Saturday, March 28th, 2009...1:28 pm
Discussion Group: Bergson’s Introduction to Metaphysics (April 3rd)
Please join us on campus for our next discussion group meeting Friday, April 3rd at 2:30pm in room E&T A420. We’ll be discussing an excerpted version of Henri Bergson’s An Introduction to Metaphysics. I’m confident that the piece will strike a chord with many of you (regulars), and look forward to another lively discussion. For those of you who are particularly ambitious, you can find the text in its entirety (it’s relatively short) here: books.google.com.
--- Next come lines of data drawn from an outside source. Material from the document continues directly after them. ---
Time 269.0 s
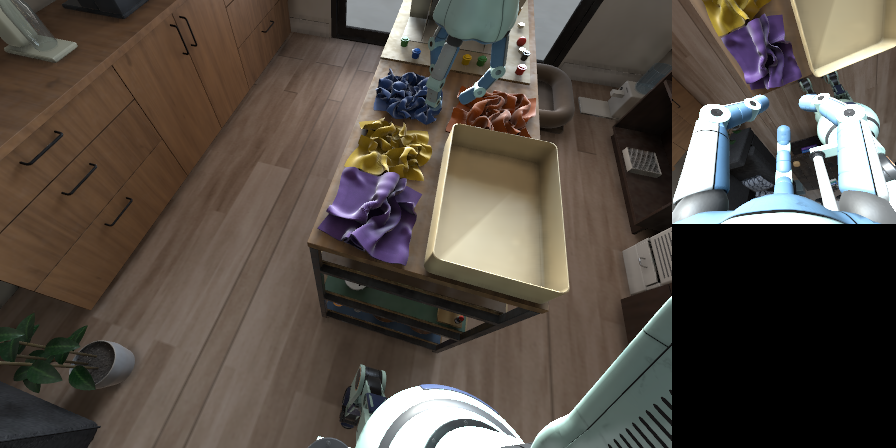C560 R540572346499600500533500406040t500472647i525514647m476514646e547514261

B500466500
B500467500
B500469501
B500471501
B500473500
The excerpted version I have chosen as a reading includes five portions of the original text. In the pdf, I have marked them with letters A-E. Here are some “questions to ponder” from each of these sections:
A. In his introductory remarks, Bergson speaks of “two profoundly different ways of knowing a thing.” He says that one way leads us to knowledge of the relative while the other allows us to attain the absolute. He calls these two ways of knowing a thing, respectively, analysis and intuition. …What’s the difference? What’s this have to do with metaphysics?
B. Bergson wants to claim that knowledge based in analysis creates false problems for the metaphysician. This is the “danger” in abstract ideas. …Why are they dangerous, and should we be afraid of them?
C. A large chunk of Bergon’s argument rests on his assertion that we tend to think in terms of what is useful to us, and that metaphysicians, in order to practice their “science” correctly, need to cast off this habit. Analysis is useful to our daily lives; intuition is not (at least not directly so). …How do these patterns of habitual thought affect the problems we, as philosophers, tackle?
D. “The use of the word intuition causes me some degree of hesitation” (from Bergson, The Creative Mind). Bergson uses the term a bit differently than it is commonly used. His term depends upon the presupposition of what he calls duration. For him, “intuition” is a precise philosophical method – the necessary method which metaphysics must employ to become a productive science. …This idea of “duration” is key and deserves your most profound ponderings. What does Bergson mean by duration? What does it have to do with movement? What is the difference between movement in space and movement in duration (time)? Why does Bergson say to the metaphysician, “It is movement that we must accustom ourselves to look upon as simplest and clearest…” (373)? Is mobility really more “real” than immobility? Why or why not?
E. Bergson claims that “To philosophize is to invert the habitual direction of the work of thought” (375). In so saying, he’s arguing against analysis as philosophical method in favor of his specialized brand of intuition. …Does he have a point? Were we to invert our way of thinking (as metaphysicians), what would that “look like?”
As touched upon above, Bergson likens intuition to a philosophical method. This methodology is rather lucidly discussed by Gilles Deleuze in the first chapter of his book Bergsonism. If we have time to get to it, I’d like to discuss this methodology at the meeting. I’ll look forward to seeing you all there!